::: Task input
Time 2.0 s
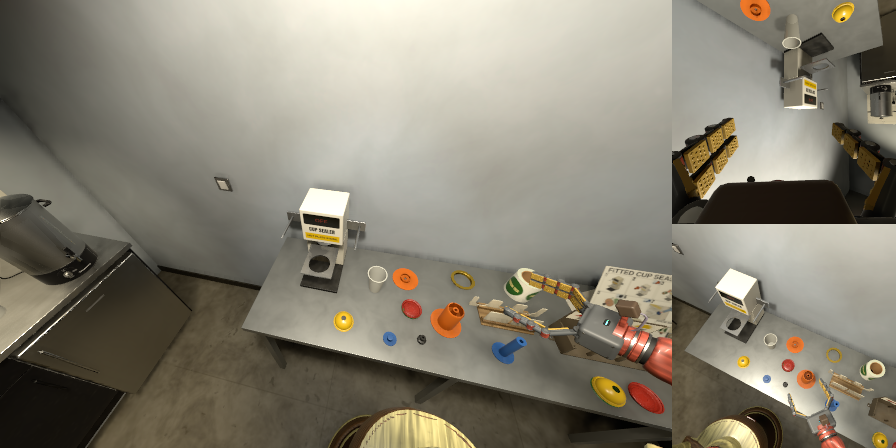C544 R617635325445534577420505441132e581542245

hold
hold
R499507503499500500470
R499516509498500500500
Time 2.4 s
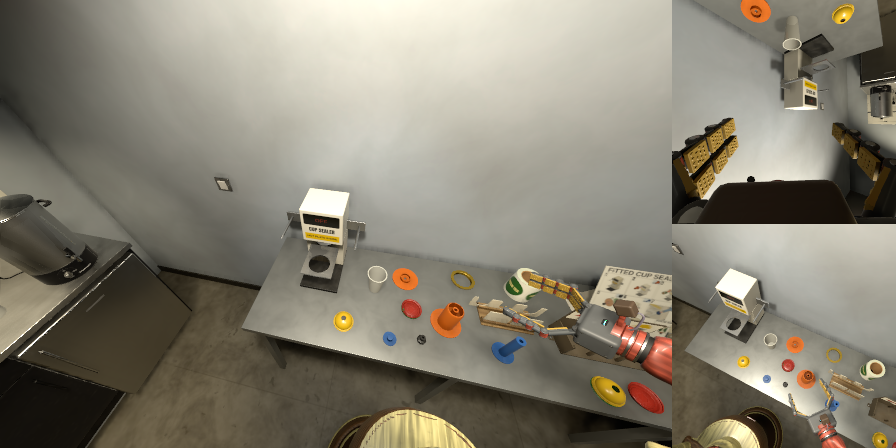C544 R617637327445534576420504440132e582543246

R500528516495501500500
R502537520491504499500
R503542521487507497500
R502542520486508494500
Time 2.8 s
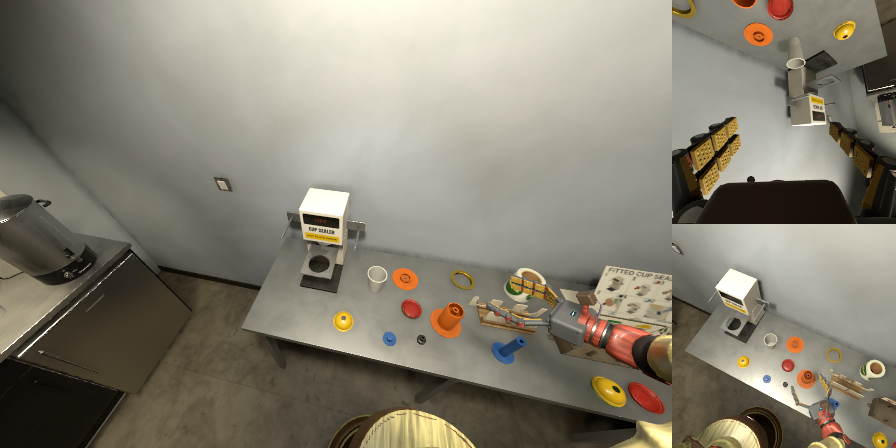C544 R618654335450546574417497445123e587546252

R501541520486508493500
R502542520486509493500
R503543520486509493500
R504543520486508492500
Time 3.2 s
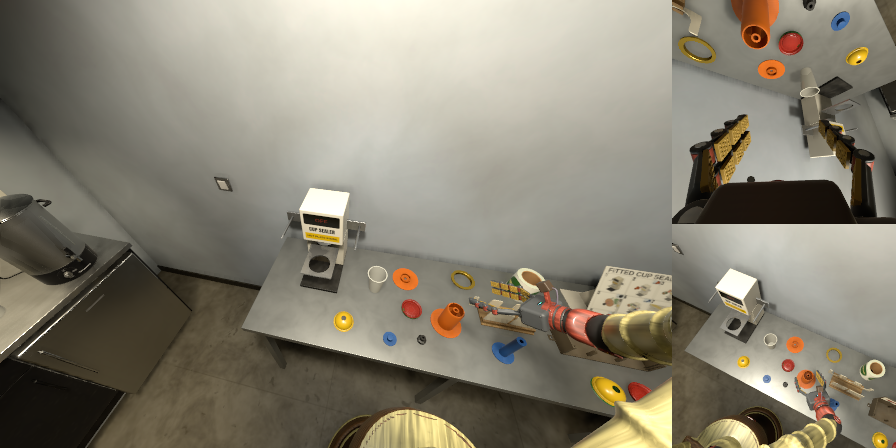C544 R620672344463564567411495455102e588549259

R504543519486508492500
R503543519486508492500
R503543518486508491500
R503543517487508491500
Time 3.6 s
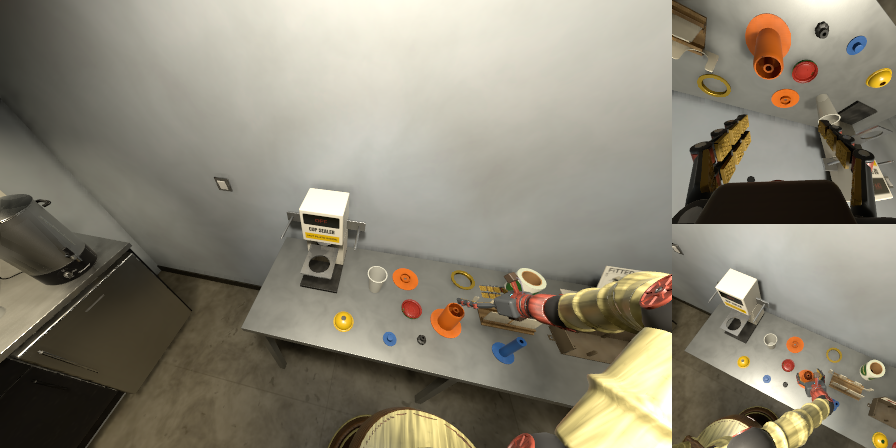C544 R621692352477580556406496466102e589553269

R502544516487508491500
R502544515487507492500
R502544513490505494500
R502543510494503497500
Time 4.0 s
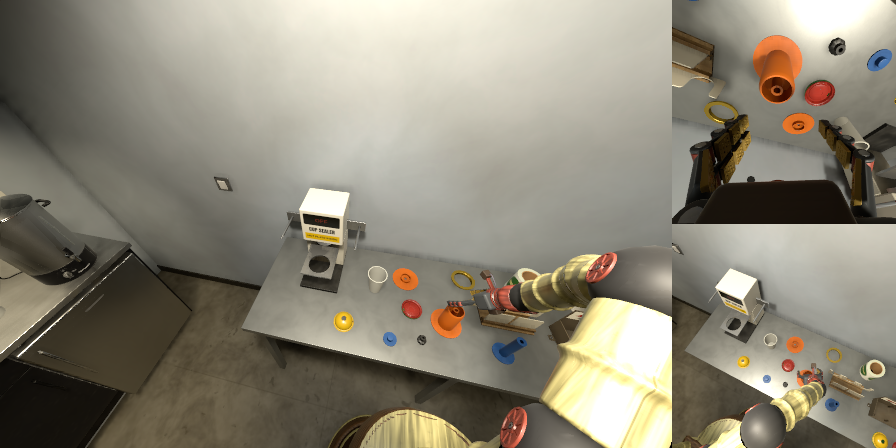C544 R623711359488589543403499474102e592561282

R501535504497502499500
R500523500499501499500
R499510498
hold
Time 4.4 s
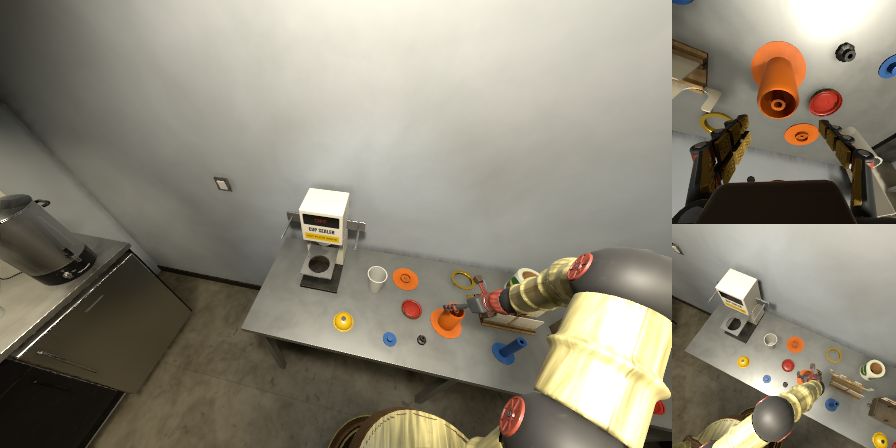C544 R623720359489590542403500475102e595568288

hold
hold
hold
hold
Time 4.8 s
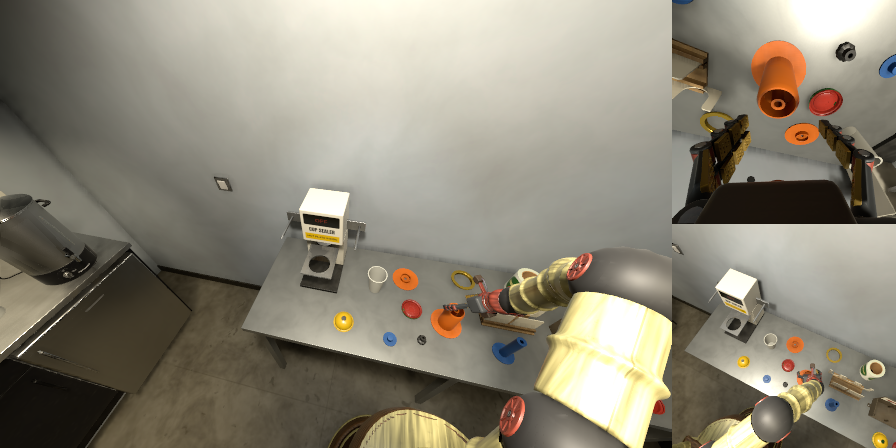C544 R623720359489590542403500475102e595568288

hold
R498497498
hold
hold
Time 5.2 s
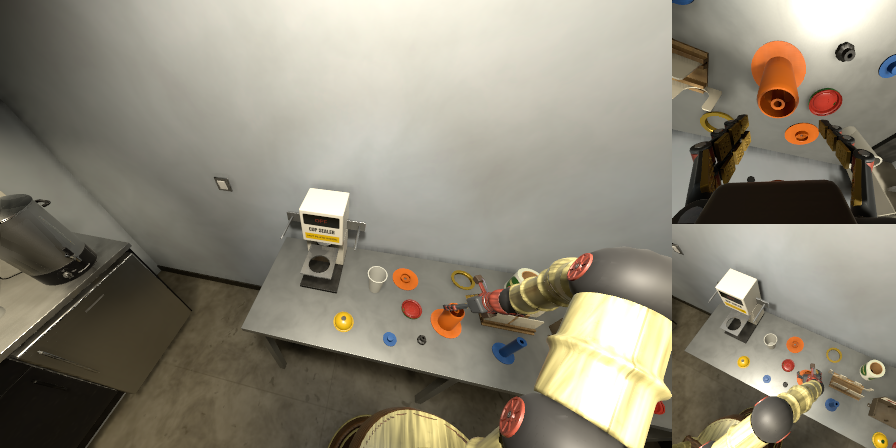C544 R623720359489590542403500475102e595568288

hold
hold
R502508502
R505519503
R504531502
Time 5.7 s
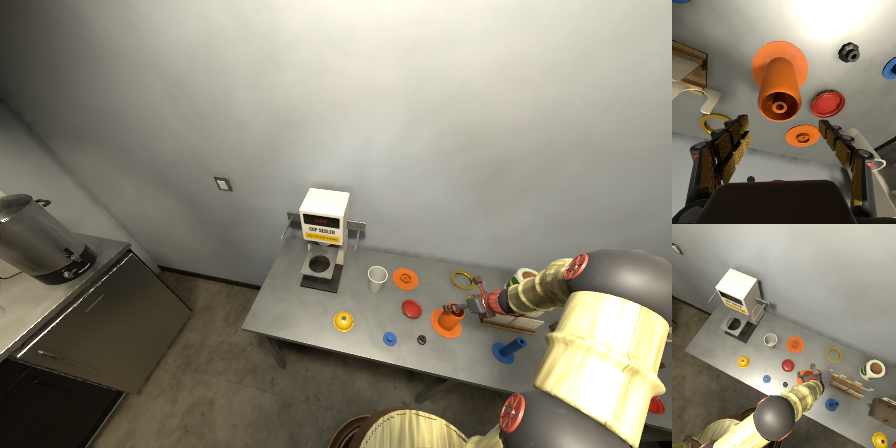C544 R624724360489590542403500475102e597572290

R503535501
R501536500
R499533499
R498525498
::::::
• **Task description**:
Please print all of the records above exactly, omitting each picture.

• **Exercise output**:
Time 2.0 s
C544 R617635325445534577420505441132e581542245

hold
hold
R499507503499500500470
R499516509498500500500
Time 2.4 s
C544 R617637327445534576420504440132e582543246

R500528516495501500500
R502537520491504499500
R503542521487507497500
R502542520486508494500
Time 2.8 s
C544 R618654335450546574417497445123e587546252

R501541520486508493500
R502542520486509493500
R503543520486509493500
R504543520486508492500
Time 3.2 s
C544 R620672344463564567411495455102e588549259

R504543519486508492500
R503543519486508492500
R503543518486508491500
R503543517487508491500
Time 3.6 s
C544 R621692352477580556406496466102e589553269

R502544516487508491500
R502544515487507492500
R502544513490505494500
R502543510494503497500
Time 4.0 s
C544 R623711359488589543403499474102e592561282

R501535504497502499500
R500523500499501499500
R499510498
hold
Time 4.4 s
C544 R623720359489590542403500475102e595568288

hold
hold
hold
hold
Time 4.8 s
C544 R623720359489590542403500475102e595568288

hold
R498497498
hold
hold
Time 5.2 s
C544 R623720359489590542403500475102e595568288

hold
hold
R502508502
R505519503
R504531502
Time 5.7 s
C544 R624724360489590542403500475102e597572290

R503535501
R501536500
R499533499
R498525498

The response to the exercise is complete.